Florida's New Condo Law Is Now in Full Effect. What Every Miami Buyer Needs to Know.
If you are buying a condo in Miami — or anywhere in Florida — the most important piece of legislation affecting your purchase went into full mandatory effect on January 1, 2026. Most buyers don't know it exists. Many of the buildings they're considering are not yet in compliance with it.
Here is what happened and why it matters.
Following the 2021 Champlain Towers collapse in Surfside, Florida, which killed 98 people due to structural failure driven in part by severely underfunded building reserves, Florida enacted sweeping condo safety legislation. The law, and its subsequent updates, created three core requirements for condominium buildings three stories or higher: mandatory structural inspections known as Milestone Inspections, Structural Integrity Reserve Studies (SIRS), and mandatory reserve funding for structural components.
The SIRS deadline was December 31, 2025. Mandatory reserve funding began January 1, 2026. Critically, associations can no longer waive or reduce these reserves by owner vote — a practice that had been common for decades and that allowed buildings to defer maintenance expenses by spreading them among future owners. That mechanism is gone.
What a SIRS actually is and why it matters to you as a buyer
A Structural Integrity Reserve Study is a detailed engineering assessment of a building's structural components and a financial analysis of how much money must be set aside annually to fund their repair or replacement. It covers the components that matter most to building safety: roof, load-bearing walls, floor systems, foundation, and waterproofing systems, among others.
Before January 2026, many Florida condo associations had been operating for years with reserve funds far below what their buildings actually required. The new law forces an accounting.
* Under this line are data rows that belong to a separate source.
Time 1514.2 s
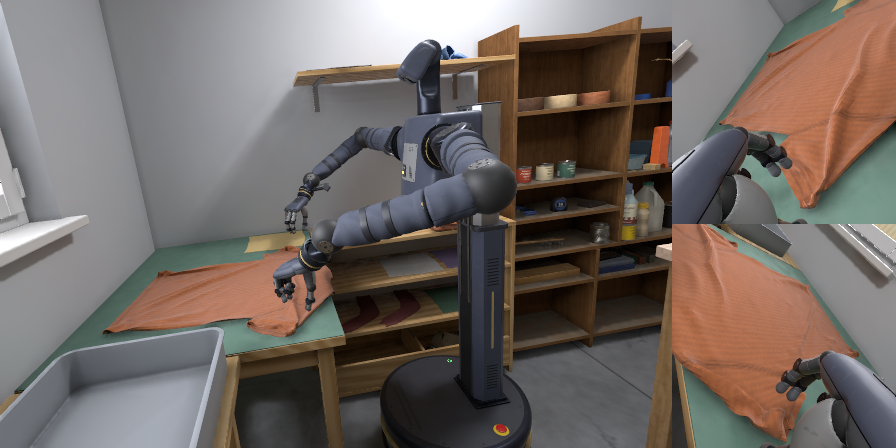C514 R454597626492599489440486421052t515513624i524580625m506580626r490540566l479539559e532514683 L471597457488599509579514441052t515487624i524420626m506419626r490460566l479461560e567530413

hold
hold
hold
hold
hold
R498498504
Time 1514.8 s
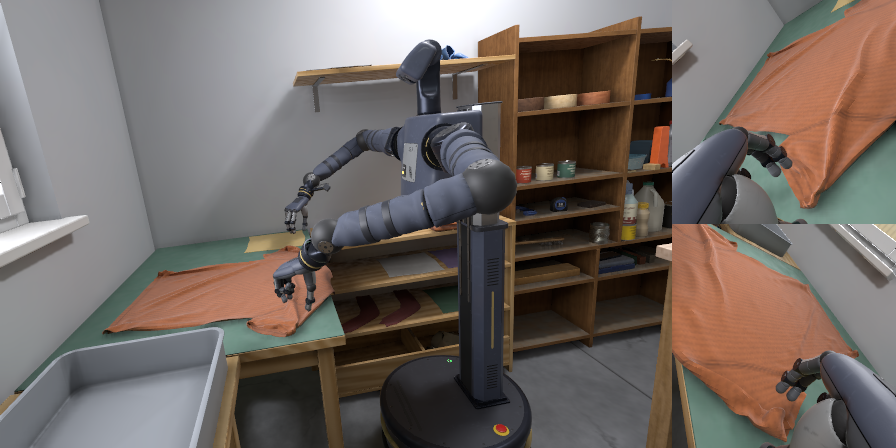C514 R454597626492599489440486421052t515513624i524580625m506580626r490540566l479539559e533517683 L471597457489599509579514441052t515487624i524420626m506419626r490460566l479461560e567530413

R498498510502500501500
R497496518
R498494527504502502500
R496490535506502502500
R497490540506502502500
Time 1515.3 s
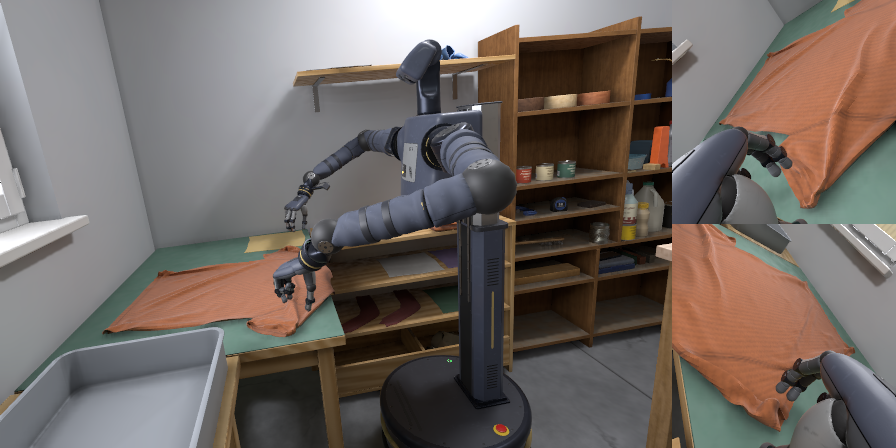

And industry estimates suggest that more than half of eligible Florida buildings had not completed their SIRS as of early 2026.
What this means to your Miami real estate deal
A building that missed the SIRS deadline and has not complied with mandatory reserve funding requirements is a red flag — not just from a safety standpoint, but from a financing and resale standpoint. Non-compliant buildings can face financing restrictions from major lenders, accelerated assessment timelines as required structural work is funded, and penalties. Fannie Mae and Freddie Mac have their own overlapping requirements that can affect whether a lender will finance a unit in a non-compliant building.
Before making any offer on a Miami condo, request and review: the building's SIRS completion status and report, the most recent milestone inspection report if the building is 25 or more years old and within three miles of the coast, the current reserve fund balance relative to the SIRS recommendations, and any pending or recently completed special assessments.
Buyers now have a 7-day rescission period — up from 3 days under the previous law — to review these documents after receiving them. Use all seven days. A knowledgeable local agent will review this documentation as a standard part of due diligence, not as an afterthought.